If on a map we compare the limits indicated for the natural region with the political borders of Germany, we immediately notice that these are conventional and still that towards the NE. Germany with East Prussia extends beyond the limits of the natural region over a part of the adjacent Vistula region. To the west, largely conventional borders separate it from France, Belgium, Luxembourg and Holland. At noon the border that separates it from the Swiss Confederation is marked by Lake Constance and the Rhine, but around Schaffhausen it leaves this natural line and takes on a bizarre route in which, among other things, the Badese interlocking of Büsingen within the Swiss territory. To the east of Lake Constance, the border, while leaning on the Bavarian Prealps, it does not follow watershed lines, but rises to the peaks and descends from them to cut the bottoms of the valleys: it is a largely conventional line which then follows the lower courses of the Salzach and the Inn and from Passau climbs up to the Šumava, for the Ore Mountains and the Sudetenland towards E. Before the World War the border with the Russian Empire followed conventional lines, but supported by streams, forests and swamps: with Prussian Silesia and East Prussia the Germanic territory described as the branches of a pincer around Russian Poland.
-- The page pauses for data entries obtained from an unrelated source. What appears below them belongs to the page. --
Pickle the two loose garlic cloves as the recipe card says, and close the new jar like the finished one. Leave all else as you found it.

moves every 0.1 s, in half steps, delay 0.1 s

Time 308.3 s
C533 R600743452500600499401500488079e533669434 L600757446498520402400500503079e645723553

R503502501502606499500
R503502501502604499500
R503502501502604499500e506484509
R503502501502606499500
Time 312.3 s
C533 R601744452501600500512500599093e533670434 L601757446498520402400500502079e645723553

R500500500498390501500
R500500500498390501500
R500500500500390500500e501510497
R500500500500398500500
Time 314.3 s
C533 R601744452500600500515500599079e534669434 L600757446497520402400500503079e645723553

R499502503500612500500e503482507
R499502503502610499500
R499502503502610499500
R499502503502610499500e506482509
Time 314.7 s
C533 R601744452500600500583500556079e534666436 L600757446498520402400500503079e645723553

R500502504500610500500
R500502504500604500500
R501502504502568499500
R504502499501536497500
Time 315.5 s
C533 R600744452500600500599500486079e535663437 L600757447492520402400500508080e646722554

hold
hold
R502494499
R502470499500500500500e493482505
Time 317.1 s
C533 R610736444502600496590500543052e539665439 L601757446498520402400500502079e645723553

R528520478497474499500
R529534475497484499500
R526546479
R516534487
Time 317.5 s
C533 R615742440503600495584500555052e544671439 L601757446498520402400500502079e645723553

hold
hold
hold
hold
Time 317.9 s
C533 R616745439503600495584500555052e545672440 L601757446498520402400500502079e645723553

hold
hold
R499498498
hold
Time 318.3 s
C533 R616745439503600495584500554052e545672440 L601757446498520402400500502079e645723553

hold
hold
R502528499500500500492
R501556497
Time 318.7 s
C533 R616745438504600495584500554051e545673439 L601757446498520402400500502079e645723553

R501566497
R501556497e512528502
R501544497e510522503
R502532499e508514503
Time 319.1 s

Of these branches the northern one was broken by the peace treaties and the border with Poland, which became independent, it has an even more bizarre shape than the previous one and is in full contrast with the modern tendency to round the borders and make them continuous lines around the states. Once Poland was reconstituted as an independent state, the Polish corridor, formed by Posnania and small Pomerania to give Polish compatriots to Poland and to this an outlet to the sea, detaches and isolates East Prussia territorially from the body of the state to which it belongs and the Republic of Gdansk still complicates a situation that cannot give guarantees of tranquility or duration.

In this article, dedicated to Germany within its political borders, the territories of the Germanic natural region outside the borders will be excluded. However, it will always be possible to take into consideration the natural sub-regions or the parts of the same that enter the sphere of the political entity considered here.